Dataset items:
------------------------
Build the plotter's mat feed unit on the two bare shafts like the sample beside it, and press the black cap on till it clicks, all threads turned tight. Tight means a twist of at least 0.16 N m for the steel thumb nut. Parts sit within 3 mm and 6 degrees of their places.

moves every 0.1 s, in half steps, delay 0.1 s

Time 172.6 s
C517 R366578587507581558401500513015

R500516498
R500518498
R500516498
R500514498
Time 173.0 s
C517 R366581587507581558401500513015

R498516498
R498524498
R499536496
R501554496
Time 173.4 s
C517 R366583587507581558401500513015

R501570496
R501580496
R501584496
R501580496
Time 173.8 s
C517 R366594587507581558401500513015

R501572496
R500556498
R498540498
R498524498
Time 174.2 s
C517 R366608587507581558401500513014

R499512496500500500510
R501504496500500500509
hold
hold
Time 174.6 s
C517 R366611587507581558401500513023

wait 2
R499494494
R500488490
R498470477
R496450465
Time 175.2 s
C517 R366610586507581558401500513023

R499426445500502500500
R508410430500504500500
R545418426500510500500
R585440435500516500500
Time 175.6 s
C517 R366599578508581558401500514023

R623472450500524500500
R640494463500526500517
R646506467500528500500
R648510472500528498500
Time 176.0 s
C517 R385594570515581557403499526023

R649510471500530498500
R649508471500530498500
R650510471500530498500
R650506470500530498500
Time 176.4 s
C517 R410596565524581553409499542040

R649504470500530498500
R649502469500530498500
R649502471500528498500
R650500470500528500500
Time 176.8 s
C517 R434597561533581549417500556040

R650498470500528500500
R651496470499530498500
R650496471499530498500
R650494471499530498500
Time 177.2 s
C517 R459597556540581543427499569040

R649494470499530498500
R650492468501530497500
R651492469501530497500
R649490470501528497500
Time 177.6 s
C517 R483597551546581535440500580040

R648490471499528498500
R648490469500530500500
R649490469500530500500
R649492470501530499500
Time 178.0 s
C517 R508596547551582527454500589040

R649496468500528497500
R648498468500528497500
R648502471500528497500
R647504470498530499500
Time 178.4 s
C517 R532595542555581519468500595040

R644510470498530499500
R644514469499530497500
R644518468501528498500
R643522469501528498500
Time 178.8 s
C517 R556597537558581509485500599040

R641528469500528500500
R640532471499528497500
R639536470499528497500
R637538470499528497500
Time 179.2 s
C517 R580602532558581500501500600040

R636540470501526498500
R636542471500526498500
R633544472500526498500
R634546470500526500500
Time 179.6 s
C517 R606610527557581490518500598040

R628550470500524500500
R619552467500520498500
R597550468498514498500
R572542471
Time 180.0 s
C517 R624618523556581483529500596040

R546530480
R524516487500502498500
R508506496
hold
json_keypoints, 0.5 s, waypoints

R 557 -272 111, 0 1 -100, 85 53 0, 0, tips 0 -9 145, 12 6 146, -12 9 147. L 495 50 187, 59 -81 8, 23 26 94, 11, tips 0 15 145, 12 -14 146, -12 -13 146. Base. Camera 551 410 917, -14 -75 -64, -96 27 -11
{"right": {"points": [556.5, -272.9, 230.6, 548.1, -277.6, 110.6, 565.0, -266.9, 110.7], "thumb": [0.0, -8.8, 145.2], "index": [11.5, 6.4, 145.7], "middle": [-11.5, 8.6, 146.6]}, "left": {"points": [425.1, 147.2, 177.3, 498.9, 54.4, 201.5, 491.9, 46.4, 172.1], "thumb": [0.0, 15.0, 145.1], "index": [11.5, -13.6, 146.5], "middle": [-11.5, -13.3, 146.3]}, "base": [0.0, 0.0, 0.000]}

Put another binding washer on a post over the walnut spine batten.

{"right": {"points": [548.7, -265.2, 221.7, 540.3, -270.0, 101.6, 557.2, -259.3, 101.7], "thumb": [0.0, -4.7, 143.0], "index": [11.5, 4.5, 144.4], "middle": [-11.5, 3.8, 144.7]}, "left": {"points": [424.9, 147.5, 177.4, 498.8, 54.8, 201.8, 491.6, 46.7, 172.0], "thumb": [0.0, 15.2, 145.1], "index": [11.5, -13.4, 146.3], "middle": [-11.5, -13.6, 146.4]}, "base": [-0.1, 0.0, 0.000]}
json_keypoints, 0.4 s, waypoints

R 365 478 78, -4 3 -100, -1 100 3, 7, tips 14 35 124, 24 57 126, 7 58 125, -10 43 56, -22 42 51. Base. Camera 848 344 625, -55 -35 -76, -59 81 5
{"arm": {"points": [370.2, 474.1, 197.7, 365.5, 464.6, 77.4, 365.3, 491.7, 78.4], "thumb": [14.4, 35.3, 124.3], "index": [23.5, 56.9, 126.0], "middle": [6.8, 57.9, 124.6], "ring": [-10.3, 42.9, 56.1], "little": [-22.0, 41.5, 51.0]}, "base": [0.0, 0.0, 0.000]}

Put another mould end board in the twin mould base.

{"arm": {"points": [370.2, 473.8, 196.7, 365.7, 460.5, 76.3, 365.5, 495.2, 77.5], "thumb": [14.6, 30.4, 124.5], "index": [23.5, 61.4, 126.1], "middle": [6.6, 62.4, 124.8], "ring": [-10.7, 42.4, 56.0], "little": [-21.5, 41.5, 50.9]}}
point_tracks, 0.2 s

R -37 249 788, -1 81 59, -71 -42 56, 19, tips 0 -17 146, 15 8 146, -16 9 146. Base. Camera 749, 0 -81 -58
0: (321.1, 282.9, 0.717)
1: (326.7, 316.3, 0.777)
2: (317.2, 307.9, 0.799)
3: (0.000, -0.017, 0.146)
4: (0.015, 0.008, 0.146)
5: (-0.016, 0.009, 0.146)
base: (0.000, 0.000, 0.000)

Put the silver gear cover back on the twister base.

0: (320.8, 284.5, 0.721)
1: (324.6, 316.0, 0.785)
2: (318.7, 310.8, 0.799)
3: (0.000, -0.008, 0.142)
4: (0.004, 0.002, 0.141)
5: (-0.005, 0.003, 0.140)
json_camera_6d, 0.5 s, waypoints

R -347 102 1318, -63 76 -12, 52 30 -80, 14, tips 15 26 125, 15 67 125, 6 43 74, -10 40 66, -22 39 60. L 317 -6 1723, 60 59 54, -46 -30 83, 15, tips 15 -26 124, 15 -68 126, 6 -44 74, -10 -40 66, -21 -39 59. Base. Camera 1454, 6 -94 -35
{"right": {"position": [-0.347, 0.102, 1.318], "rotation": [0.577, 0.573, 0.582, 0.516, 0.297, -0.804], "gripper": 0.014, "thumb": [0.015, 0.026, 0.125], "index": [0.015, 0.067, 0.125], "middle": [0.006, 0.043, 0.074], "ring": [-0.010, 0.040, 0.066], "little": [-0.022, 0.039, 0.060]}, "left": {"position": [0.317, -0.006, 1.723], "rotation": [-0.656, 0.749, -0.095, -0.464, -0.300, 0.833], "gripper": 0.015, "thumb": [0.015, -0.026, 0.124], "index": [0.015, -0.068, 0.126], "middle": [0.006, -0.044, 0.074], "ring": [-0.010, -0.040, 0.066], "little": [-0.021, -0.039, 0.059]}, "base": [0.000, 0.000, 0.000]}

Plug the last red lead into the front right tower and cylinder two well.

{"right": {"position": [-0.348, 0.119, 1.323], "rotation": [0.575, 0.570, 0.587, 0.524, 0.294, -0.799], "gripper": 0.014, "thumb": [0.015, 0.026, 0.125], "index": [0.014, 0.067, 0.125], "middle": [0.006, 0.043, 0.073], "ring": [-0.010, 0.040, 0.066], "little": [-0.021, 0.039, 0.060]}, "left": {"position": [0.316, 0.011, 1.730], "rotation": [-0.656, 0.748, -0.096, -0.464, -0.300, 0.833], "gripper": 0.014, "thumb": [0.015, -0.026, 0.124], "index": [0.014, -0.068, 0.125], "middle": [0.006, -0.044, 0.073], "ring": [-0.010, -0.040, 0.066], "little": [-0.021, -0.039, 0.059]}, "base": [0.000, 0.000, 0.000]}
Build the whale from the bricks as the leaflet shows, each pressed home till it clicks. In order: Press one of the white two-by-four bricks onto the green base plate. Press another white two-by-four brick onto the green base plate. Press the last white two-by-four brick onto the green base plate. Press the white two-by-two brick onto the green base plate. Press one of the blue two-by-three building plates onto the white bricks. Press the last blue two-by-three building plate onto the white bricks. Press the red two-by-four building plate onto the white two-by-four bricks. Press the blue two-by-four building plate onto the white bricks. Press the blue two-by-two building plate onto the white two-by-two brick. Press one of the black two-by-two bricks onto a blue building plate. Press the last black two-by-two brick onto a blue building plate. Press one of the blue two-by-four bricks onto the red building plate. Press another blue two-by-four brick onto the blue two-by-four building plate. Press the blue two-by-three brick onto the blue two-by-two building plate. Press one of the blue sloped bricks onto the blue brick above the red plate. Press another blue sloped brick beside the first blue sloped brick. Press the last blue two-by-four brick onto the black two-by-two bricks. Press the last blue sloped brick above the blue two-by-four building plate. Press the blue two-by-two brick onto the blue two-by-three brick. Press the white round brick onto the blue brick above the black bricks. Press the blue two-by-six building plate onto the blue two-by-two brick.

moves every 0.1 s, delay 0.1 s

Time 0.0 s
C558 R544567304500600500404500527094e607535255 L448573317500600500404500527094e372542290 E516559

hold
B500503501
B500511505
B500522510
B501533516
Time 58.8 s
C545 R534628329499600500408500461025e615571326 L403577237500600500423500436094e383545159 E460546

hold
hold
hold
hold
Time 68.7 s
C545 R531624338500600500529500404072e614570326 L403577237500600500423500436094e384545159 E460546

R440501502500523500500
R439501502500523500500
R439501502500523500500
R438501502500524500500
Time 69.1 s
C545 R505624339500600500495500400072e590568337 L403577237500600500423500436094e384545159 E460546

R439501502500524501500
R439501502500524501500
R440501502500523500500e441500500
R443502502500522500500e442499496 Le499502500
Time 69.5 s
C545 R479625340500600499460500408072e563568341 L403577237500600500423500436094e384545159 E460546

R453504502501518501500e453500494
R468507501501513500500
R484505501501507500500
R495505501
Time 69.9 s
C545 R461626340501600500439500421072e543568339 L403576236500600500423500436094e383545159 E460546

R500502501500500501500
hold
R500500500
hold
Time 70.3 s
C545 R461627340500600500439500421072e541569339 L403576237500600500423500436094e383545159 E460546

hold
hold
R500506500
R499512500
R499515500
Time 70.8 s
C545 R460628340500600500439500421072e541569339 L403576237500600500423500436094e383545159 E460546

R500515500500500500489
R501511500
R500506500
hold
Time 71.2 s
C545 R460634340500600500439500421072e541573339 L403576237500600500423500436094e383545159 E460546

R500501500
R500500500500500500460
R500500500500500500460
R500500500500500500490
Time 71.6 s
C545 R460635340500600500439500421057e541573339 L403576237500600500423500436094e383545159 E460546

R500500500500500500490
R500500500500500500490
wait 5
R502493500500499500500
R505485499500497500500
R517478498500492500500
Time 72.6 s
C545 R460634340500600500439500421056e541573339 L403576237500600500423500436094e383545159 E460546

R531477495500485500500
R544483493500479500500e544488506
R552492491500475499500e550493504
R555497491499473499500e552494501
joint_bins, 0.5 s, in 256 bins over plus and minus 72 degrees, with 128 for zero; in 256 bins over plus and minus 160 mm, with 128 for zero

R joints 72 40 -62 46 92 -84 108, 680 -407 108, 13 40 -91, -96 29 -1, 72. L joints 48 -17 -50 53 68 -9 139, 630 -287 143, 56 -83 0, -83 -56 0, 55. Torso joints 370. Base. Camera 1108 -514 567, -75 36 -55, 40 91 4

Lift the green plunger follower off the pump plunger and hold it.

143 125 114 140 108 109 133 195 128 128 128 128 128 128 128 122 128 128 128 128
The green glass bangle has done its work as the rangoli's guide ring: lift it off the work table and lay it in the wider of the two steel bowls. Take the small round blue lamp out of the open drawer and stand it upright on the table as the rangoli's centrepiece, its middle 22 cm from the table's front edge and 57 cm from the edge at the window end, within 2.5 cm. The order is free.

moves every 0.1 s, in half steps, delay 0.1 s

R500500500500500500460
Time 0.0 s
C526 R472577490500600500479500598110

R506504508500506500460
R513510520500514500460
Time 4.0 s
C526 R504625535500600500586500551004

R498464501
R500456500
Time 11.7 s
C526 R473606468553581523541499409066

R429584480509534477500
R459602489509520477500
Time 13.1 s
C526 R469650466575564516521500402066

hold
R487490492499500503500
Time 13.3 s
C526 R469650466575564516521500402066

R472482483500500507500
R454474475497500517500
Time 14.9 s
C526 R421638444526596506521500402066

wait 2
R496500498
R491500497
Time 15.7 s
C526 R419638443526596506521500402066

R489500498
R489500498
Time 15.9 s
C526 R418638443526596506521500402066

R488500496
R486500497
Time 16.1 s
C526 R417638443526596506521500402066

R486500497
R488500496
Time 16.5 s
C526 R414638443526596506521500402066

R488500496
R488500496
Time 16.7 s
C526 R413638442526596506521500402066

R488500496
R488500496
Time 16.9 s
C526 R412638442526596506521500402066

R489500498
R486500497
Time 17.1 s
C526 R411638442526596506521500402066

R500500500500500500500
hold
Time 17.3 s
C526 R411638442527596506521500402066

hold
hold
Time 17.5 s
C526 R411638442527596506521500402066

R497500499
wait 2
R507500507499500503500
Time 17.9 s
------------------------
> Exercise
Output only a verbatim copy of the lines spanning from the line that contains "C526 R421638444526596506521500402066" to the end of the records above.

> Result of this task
C526 R421638444526596506521500402066

wait 2
R496500498
R491500497
Time 15.7 s
C526 R419638443526596506521500402066

R489500498
R489500498
Time 15.9 s
C526 R418638443526596506521500402066

R488500496
R486500497
Time 16.1 s
C526 R417638443526596506521500402066

R486500497
R488500496
Time 16.5 s
C526 R414638443526596506521500402066

R488500496
R488500496
Time 16.7 s
C526 R413638442526596506521500402066

R488500496
R488500496
Time 16.9 s
C526 R412638442526596506521500402066

R489500498
R486500497
Time 17.1 s
C526 R411638442526596506521500402066

R500500500500500500500
hold
Time 17.3 s
C526 R411638442527596506521500402066

hold
hold
Time 17.5 s
C526 R411638442527596506521500402066

R497500499
wait 2
R507500507499500503500
Time 17.9 s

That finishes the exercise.